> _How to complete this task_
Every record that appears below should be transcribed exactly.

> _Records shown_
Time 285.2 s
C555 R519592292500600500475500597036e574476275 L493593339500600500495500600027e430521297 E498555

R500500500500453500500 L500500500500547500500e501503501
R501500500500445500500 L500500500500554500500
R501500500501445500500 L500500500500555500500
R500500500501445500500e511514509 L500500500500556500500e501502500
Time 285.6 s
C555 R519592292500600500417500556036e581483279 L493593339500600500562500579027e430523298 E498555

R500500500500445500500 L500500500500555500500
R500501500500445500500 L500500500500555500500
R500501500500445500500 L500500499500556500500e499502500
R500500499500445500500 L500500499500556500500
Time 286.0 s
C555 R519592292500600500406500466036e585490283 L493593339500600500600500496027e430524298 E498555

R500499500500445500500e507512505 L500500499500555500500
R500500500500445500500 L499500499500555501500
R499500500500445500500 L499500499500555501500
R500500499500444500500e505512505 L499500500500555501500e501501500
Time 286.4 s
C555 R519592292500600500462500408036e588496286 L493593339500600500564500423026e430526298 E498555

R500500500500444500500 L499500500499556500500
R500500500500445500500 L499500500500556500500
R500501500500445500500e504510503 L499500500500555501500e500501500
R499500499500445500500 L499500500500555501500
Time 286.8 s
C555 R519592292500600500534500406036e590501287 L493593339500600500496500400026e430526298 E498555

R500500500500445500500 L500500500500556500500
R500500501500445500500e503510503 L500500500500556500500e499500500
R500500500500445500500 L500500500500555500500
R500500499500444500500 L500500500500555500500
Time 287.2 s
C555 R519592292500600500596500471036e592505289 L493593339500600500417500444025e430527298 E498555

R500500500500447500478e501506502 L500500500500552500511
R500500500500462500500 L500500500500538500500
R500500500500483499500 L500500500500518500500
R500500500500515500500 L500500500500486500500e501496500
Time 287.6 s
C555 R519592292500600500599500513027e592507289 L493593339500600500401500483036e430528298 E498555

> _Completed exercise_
Time 285.2 s
C555 R519592292500600500475500597036e574476275 L493593339500600500495500600027e430521297 E498555

R500500500500453500500 L500500500500547500500e501503501
R501500500500445500500 L500500500500554500500
R501500500501445500500 L500500500500555500500
R500500500501445500500e511514509 L500500500500556500500e501502500
Time 285.6 s
C555 R519592292500600500417500556036e581483279 L493593339500600500562500579027e430523298 E498555

R500500500500445500500 L500500500500555500500
R500501500500445500500 L500500500500555500500
R500501500500445500500 L500500499500556500500e499502500
R500500499500445500500 L500500499500556500500
Time 286.0 s
C555 R519592292500600500406500466036e585490283 L493593339500600500600500496027e430524298 E498555

R500499500500445500500e507512505 L500500499500555500500
R500500500500445500500 L499500499500555501500
R499500500500445500500 L499500499500555501500
R500500499500444500500e505512505 L499500500500555501500e501501500
Time 286.4 s
C555 R519592292500600500462500408036e588496286 L493593339500600500564500423026e430526298 E498555

R500500500500444500500 L499500500499556500500
R500500500500445500500 L499500500500556500500
R500501500500445500500e504510503 L499500500500555501500e500501500
R499500499500445500500 L499500500500555501500
Time 286.8 s
C555 R519592292500600500534500406036e590501287 L493593339500600500496500400026e430526298 E498555

R500500500500445500500 L500500500500556500500
R500500501500445500500e503510503 L500500500500556500500e499500500
R500500500500445500500 L500500500500555500500
R500500499500444500500 L500500500500555500500
Time 287.2 s
C555 R519592292500600500596500471036e592505289 L493593339500600500417500444025e430527298 E498555

R500500500500447500478e501506502 L500500500500552500511
R500500500500462500500 L500500500500538500500
R500500500500483499500 L500500500500518500500
R500500500500515500500 L500500500500486500500e501496500
Time 287.6 s
C555 R519592292500600500599500513027e592507289 L493593339500600500401500483036e430528298 E498555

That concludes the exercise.